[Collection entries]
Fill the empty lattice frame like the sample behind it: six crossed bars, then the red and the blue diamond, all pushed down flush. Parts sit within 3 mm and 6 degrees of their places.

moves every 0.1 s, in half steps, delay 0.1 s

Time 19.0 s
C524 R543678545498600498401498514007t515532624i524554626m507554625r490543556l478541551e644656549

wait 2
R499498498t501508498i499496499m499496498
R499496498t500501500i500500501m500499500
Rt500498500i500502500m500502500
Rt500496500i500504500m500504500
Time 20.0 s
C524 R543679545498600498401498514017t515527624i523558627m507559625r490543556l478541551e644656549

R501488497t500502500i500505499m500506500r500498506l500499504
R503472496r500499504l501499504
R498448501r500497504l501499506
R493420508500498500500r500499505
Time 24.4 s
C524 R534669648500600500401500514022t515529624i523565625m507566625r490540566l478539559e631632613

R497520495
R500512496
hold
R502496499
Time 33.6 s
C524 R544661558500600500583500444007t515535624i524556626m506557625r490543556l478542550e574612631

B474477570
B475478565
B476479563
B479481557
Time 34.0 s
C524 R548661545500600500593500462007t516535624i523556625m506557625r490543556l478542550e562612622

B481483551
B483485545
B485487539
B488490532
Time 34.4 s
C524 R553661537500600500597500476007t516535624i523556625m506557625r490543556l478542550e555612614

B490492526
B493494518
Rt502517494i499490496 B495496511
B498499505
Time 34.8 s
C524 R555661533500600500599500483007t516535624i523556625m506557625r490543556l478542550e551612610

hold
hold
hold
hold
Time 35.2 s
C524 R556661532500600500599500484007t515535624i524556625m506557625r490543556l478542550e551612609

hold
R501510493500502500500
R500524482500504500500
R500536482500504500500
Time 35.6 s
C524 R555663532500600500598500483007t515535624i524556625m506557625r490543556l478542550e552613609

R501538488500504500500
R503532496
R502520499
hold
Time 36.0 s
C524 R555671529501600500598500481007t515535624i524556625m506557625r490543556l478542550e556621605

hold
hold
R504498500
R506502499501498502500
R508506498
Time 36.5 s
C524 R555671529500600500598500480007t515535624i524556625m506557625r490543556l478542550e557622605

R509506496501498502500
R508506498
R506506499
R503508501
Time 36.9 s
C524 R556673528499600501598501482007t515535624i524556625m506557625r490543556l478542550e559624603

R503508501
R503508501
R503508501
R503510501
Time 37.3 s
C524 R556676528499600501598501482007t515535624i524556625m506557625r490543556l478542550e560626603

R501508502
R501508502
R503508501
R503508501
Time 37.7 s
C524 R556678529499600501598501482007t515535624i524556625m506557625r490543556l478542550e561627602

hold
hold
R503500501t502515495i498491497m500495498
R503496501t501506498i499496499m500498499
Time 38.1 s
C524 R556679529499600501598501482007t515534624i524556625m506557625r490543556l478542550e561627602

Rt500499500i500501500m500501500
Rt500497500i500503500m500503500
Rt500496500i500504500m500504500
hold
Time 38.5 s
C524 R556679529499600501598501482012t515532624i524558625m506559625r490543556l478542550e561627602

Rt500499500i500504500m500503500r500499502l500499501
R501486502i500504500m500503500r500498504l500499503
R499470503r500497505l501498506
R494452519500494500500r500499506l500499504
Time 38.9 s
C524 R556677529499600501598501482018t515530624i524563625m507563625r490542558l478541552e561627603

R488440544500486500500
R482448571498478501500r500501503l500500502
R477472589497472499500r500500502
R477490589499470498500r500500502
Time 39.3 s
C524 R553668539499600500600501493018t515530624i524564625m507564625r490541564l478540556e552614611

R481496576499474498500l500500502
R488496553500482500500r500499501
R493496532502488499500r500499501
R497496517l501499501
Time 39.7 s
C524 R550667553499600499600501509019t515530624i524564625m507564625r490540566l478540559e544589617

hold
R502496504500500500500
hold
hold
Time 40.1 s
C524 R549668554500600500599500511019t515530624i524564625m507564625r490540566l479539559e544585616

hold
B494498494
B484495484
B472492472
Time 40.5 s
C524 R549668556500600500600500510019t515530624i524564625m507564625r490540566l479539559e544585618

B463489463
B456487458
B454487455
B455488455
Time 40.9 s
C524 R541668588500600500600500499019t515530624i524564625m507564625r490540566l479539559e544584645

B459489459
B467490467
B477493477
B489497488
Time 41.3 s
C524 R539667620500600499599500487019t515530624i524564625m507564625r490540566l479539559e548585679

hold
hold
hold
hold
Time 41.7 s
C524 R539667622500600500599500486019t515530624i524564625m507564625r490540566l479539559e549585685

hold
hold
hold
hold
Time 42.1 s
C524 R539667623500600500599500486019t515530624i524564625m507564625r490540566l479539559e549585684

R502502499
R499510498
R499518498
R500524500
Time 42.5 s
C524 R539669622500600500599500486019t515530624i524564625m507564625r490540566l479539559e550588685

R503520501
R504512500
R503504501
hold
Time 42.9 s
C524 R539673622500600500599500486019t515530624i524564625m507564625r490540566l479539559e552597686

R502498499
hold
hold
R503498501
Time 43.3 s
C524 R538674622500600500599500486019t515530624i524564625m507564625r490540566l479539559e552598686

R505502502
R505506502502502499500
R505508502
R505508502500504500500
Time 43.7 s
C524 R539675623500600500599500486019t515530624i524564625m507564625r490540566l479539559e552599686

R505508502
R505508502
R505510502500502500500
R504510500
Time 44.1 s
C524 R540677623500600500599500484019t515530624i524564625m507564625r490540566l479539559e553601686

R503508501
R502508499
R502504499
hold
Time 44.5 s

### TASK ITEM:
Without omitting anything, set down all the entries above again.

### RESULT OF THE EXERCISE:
Fill the empty lattice frame like the sample behind it: six crossed bars, then the red and the blue diamond, all pushed down flush. Parts sit within 3 mm and 6 degrees of their places.

moves every 0.1 s, in half steps, delay 0.1 s

Time 19.0 s
C524 R543678545498600498401498514007t515532624i524554626m507554625r490543556l478541551e644656549

wait 2
R499498498t501508498i499496499m499496498
R499496498t500501500i500500501m500499500
Rt500498500i500502500m500502500
Rt500496500i500504500m500504500
Time 20.0 s
C524 R543679545498600498401498514017t515527624i523558627m507559625r490543556l478541551e644656549

R501488497t500502500i500505499m500506500r500498506l500499504
R503472496r500499504l501499504
R498448501r500497504l501499506
R493420508500498500500r500499505
Time 24.4 s
C524 R534669648500600500401500514022t515529624i523565625m507566625r490540566l478539559e631632613

R497520495
R500512496
hold
R502496499
Time 33.6 s
C524 R544661558500600500583500444007t515535624i524556626m506557625r490543556l478542550e574612631

B474477570
B475478565
B476479563
B479481557
Time 34.0 s
C524 R548661545500600500593500462007t516535624i523556625m506557625r490543556l478542550e562612622

B481483551
B483485545
B485487539
B488490532
Time 34.4 s
C524 R553661537500600500597500476007t516535624i523556625m506557625r490543556l478542550e555612614

B490492526
B493494518
Rt502517494i499490496 B495496511
B498499505
Time 34.8 s
C524 R555661533500600500599500483007t516535624i523556625m506557625r490543556l478542550e551612610

hold
hold
hold
hold
Time 35.2 s
C524 R556661532500600500599500484007t515535624i524556625m506557625r490543556l478542550e551612609

hold
R501510493500502500500
R500524482500504500500
R500536482500504500500
Time 35.6 s
C524 R555663532500600500598500483007t515535624i524556625m506557625r490543556l478542550e552613609

R501538488500504500500
R503532496
R502520499
hold
Time 36.0 s
C524 R555671529501600500598500481007t515535624i524556625m506557625r490543556l478542550e556621605

hold
hold
R504498500
R506502499501498502500
R508506498
Time 36.5 s
C524 R555671529500600500598500480007t515535624i524556625m506557625r490543556l478542550e557622605

R509506496501498502500
R508506498
R506506499
R503508501
Time 36.9 s
C524 R556673528499600501598501482007t515535624i524556625m506557625r490543556l478542550e559624603

R503508501
R503508501
R503508501
R503510501
Time 37.3 s
C524 R556676528499600501598501482007t515535624i524556625m506557625r490543556l478542550e560626603

R501508502
R501508502
R503508501
R503508501
Time 37.7 s
C524 R556678529499600501598501482007t515535624i524556625m506557625r490543556l478542550e561627602

hold
hold
R503500501t502515495i498491497m500495498
R503496501t501506498i499496499m500498499
Time 38.1 s
C524 R556679529499600501598501482007t515534624i524556625m506557625r490543556l478542550e561627602

Rt500499500i500501500m500501500
Rt500497500i500503500m500503500
Rt500496500i500504500m500504500
hold
Time 38.5 s
C524 R556679529499600501598501482012t515532624i524558625m506559625r490543556l478542550e561627602

Rt500499500i500504500m500503500r500499502l500499501
R501486502i500504500m500503500r500498504l500499503
R499470503r500497505l501498506
R494452519500494500500r500499506l500499504
Time 38.9 s
C524 R556677529499600501598501482018t515530624i524563625m507563625r490542558l478541552e561627603

R488440544500486500500
R482448571498478501500r500501503l500500502
R477472589497472499500r500500502
R477490589499470498500r500500502
Time 39.3 s
C524 R553668539499600500600501493018t515530624i524564625m507564625r490541564l478540556e552614611

R481496576499474498500l500500502
R488496553500482500500r500499501
R493496532502488499500r500499501
R497496517l501499501
Time 39.7 s
C524 R550667553499600499600501509019t515530624i524564625m507564625r490540566l478540559e544589617

hold
R502496504500500500500
hold
hold
Time 40.1 s
C524 R549668554500600500599500511019t515530624i524564625m507564625r490540566l479539559e544585616

hold
B494498494
B484495484
B472492472
Time 40.5 s
C524 R549668556500600500600500510019t515530624i524564625m507564625r490540566l479539559e544585618

B463489463
B456487458
B454487455
B455488455
Time 40.9 s
C524 R541668588500600500600500499019t515530624i524564625m507564625r490540566l479539559e544584645

B459489459
B467490467
B477493477
B489497488
Time 41.3 s
C524 R539667620500600499599500487019t515530624i524564625m507564625r490540566l479539559e548585679

hold
hold
hold
hold
Time 41.7 s
C524 R539667622500600500599500486019t515530624i524564625m507564625r490540566l479539559e549585685

hold
hold
hold
hold
Time 42.1 s
C524 R539667623500600500599500486019t515530624i524564625m507564625r490540566l479539559e549585684

R502502499
R499510498
R499518498
R500524500
Time 42.5 s
C524 R539669622500600500599500486019t515530624i524564625m507564625r490540566l479539559e550588685

R503520501
R504512500
R503504501
hold
Time 42.9 s
C524 R539673622500600500599500486019t515530624i524564625m507564625r490540566l479539559e552597686

R502498499
hold
hold
R503498501
Time 43.3 s
C524 R538674622500600500599500486019t515530624i524564625m507564625r490540566l479539559e552598686

R505502502
R505506502502502499500
R505508502
R505508502500504500500
Time 43.7 s
C524 R539675623500600500599500486019t515530624i524564625m507564625r490540566l479539559e552599686

R505508502
R505508502
R505510502500502500500
R504510500
Time 44.1 s
C524 R540677623500600500599500484019t515530624i524564625m507564625r490540566l479539559e553601686

R503508501
R502508499
R502504499
hold
Time 44.5 s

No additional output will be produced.